Cinema e scritture femminili
1 Agosto 2012Federica Soddu
Ai primi del Novecento è Annie Vivanti a costruire con Marion una personaggia anticonformista, di eccezionale presenza, consapevole di sé e dei propri mezzi. Le succede Renée Deliot, sapiente conoscitrice e scompaginatrice di modelli e tradizioni, che grazie al suo bagaglio culturale e ad un’acuta sensibilità porta grandi innovazioni nel contesto cinematografico italiano, scrivendo trame avventurose di grande respiro internazionale e creando dei personaggi femminili nuovi, con ruoli attivi e trasgressivi. La trasposizione del romanzo in opera filmica si attua mediante una catena di relazioni, scambi, reciproci riconoscimenti di autorevolezza e responsabilità, con la consapevolezza di star realizzando insieme un’opera nuova e fuori dal comune.
È quanto avviene nell’affidamento di “Cenere” da Grazia Deledda ad Eleonora Duse.
Un passaggio che spesso può implicare un tradimento, come nella realizzazione dello sceneggiato Rai a partire dall’opera di Fausta Cialente, la cui eroina, emblema di libertà ed indipendenza femminile, viene arbitrariamente messa a tacere e ricondotta fra gli schemi. Creatività, vivace anticonformismo e lucidità caratterizzano l’opera di Alba De Cespedes, anch’essa soggetta alle leggi di una censura inevitabile, nel passare dalla pagina scritta al grande schermo.
Libertà e trasgressione sono attributi anche di un’altra, grande autrice: Goliarda Sapienza. Goliarda appassionata attrice, che regala la sua esperienza e la sua interiorità al palcoscenico.

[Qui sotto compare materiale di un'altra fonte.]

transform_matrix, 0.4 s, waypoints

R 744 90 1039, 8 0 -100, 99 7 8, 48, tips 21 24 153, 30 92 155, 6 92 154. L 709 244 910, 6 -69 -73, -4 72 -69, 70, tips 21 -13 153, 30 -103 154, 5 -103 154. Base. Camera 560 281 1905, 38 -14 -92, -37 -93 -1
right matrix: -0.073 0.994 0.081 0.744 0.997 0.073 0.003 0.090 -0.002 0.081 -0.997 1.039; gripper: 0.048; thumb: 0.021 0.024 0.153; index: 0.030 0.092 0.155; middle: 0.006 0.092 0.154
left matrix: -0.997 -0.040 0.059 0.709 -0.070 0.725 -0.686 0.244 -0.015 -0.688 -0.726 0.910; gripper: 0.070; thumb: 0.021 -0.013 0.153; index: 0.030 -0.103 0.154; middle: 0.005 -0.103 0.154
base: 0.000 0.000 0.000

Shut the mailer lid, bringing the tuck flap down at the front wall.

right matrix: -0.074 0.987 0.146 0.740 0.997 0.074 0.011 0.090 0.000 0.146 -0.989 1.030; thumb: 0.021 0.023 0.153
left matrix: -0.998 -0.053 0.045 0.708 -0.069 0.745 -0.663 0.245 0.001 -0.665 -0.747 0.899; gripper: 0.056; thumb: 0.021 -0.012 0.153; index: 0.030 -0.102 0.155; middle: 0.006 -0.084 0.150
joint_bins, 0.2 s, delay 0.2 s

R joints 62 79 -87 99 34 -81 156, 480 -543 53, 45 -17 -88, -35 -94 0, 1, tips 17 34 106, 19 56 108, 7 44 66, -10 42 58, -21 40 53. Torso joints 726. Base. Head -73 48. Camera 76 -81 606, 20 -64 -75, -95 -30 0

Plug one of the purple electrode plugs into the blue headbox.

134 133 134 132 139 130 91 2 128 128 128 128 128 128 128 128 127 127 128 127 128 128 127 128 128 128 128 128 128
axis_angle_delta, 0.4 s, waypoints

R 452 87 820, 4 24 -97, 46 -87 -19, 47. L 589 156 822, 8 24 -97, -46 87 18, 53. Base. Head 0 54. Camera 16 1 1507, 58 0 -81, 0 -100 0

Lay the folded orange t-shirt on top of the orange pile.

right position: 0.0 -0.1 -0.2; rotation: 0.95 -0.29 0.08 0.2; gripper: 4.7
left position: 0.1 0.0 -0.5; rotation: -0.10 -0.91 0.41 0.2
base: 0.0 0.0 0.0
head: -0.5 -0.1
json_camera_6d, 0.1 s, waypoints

Goliarda appassionante autrice, che dà vita, attraverso la scrittura, ad appassionate donne, e i cui romanzi sembrano montati già per una resa cinematografica.
È Luciana Peverelli che, con tocco originale, negli articoli dei periodici così come nei romanzi rosa, traccia modelli di costume per le fanciulle della sua epoca. Dai modelli contenuti nelle riviste del dopoguerra, agli articoli sul cinema a firma di donne. Da un ruolo prevalentemente passivo e assoggettato al volere altrui, al progressivo raggiungimento di una maggiore autorevolezza. Dalla visibile astrazione della donna in Max Opholus, all’invisibile tangibilità della donna dietro la macchina da presa, che imprime sulla pellicola del Super8 molto più della scena catturata dall’obbiettivo, e cioè se stessa, il sentimento e la relazione che la legano a ciò che ha davanti agli occhi.
Questo volume, oltre ad essere una lettura interessante e preziosa per comprendere quanta e quale sia stata la presenza femminile nel contesto cinematografico e in che modo abbia contribuito alla formazione e allo scombinamento di tradizioni, norme e gusti, è una lettura piacevole, semplice da comprendere, godibile anche da chi, come nel mio caso, non sia esattamente un’«addetta ai lavori».